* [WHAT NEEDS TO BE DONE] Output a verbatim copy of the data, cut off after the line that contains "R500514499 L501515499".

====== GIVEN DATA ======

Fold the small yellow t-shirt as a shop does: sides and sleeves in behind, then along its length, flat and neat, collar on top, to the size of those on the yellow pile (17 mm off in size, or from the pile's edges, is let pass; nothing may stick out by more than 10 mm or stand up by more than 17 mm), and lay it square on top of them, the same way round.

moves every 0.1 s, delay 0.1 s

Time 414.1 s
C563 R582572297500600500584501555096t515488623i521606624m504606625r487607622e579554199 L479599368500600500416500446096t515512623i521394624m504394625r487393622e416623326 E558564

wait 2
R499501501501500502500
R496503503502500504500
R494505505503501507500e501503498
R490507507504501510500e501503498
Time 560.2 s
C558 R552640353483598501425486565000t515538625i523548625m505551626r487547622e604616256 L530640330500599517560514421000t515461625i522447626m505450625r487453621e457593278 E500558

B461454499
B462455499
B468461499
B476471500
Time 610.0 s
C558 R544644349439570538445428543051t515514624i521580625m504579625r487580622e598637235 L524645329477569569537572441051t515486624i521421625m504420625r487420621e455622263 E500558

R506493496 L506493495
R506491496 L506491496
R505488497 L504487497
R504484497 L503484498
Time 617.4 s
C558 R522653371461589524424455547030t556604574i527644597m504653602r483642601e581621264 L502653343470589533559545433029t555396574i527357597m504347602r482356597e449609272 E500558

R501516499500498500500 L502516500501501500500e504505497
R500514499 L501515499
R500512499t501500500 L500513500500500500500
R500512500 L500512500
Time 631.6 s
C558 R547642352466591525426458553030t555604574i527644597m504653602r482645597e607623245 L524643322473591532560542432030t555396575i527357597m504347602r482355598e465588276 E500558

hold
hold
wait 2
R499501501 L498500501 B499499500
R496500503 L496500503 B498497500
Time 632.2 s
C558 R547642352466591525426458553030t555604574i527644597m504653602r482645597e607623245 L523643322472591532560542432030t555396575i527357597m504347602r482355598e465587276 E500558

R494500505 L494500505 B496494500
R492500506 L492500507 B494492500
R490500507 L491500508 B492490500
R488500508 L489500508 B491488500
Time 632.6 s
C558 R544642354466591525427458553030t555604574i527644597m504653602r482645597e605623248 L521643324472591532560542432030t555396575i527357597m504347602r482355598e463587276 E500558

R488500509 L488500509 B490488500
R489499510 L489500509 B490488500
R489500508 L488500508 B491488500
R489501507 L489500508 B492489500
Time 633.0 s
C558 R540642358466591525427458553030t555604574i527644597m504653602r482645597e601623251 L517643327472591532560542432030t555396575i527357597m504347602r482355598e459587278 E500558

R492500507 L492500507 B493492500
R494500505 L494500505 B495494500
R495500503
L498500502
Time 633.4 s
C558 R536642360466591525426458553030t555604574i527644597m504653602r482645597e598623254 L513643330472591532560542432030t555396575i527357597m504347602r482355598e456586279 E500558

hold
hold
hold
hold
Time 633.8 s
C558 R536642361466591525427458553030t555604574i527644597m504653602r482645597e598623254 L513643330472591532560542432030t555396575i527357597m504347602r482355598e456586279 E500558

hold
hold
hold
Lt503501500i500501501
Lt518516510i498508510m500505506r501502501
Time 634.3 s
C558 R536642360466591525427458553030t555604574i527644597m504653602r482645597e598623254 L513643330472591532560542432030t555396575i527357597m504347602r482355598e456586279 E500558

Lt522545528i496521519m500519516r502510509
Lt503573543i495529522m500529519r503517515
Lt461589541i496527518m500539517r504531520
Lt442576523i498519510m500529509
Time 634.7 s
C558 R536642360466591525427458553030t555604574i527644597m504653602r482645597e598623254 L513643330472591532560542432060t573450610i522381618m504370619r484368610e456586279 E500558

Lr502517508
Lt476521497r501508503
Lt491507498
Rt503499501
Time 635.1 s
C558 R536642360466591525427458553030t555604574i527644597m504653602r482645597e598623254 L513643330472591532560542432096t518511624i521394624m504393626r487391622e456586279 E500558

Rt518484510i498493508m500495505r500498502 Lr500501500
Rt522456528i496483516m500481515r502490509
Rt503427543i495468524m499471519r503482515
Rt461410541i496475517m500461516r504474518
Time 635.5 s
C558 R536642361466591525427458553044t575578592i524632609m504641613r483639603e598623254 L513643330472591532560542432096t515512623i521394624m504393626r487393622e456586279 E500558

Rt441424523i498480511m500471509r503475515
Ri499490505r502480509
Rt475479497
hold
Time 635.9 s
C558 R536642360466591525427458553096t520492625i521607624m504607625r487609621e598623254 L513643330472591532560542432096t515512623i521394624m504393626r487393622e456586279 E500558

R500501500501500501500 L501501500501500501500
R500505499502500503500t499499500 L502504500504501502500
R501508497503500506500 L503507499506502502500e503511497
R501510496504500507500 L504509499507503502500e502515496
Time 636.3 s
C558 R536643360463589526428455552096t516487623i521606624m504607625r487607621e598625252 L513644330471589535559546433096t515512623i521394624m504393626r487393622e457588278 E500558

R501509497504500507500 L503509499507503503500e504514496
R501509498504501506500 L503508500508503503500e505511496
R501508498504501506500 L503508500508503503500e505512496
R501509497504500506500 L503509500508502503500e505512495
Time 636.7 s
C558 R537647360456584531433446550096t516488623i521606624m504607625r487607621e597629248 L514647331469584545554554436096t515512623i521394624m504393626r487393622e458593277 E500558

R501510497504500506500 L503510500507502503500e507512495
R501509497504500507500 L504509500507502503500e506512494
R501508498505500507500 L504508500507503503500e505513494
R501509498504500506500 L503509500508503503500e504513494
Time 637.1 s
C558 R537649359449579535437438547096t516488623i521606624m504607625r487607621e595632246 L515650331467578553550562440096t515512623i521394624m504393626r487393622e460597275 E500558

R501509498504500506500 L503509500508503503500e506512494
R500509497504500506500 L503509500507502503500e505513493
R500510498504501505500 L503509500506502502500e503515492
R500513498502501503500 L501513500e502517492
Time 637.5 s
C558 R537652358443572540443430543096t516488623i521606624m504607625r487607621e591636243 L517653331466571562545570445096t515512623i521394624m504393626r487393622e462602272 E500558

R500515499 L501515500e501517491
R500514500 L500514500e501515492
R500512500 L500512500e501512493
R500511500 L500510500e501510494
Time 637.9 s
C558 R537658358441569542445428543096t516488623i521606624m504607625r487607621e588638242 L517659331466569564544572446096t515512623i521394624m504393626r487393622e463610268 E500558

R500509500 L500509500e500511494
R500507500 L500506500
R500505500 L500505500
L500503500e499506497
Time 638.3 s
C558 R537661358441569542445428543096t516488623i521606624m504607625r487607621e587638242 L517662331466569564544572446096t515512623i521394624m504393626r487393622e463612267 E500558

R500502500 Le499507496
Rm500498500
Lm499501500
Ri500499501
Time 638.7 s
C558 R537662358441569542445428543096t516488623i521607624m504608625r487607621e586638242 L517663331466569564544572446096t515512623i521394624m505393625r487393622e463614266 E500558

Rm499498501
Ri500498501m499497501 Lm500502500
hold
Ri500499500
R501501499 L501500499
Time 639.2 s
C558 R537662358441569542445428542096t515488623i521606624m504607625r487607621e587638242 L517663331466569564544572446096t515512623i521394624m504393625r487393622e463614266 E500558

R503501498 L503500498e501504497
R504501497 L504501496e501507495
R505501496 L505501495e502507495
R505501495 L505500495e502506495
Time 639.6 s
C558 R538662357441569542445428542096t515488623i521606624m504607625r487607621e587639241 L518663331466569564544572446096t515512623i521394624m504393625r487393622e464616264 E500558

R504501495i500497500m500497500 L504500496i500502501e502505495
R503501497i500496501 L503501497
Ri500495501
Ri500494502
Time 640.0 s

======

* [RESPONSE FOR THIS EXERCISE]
Fold the small yellow t-shirt as a shop does: sides and sleeves in behind, then along its length, flat and neat, collar on top, to the size of those on the yellow pile (17 mm off in size, or from the pile's edges, is let pass; nothing may stick out by more than 10 mm or stand up by more than 17 mm), and lay it square on top of them, the same way round.

moves every 0.1 s, delay 0.1 s

Time 414.1 s
C563 R582572297500600500584501555096t515488623i521606624m504606625r487607622e579554199 L479599368500600500416500446096t515512623i521394624m504394625r487393622e416623326 E558564

wait 2
R499501501501500502500
R496503503502500504500
R494505505503501507500e501503498
R490507507504501510500e501503498
Time 560.2 s
C558 R552640353483598501425486565000t515538625i523548625m505551626r487547622e604616256 L530640330500599517560514421000t515461625i522447626m505450625r487453621e457593278 E500558

B461454499
B462455499
B468461499
B476471500
Time 610.0 s
C558 R544644349439570538445428543051t515514624i521580625m504579625r487580622e598637235 L524645329477569569537572441051t515486624i521421625m504420625r487420621e455622263 E500558

R506493496 L506493495
R506491496 L506491496
R505488497 L504487497
R504484497 L503484498
Time 617.4 s
C558 R522653371461589524424455547030t556604574i527644597m504653602r483642601e581621264 L502653343470589533559545433029t555396574i527357597m504347602r482356597e449609272 E500558

R501516499500498500500 L502516500501501500500e504505497
R500514499 L501515499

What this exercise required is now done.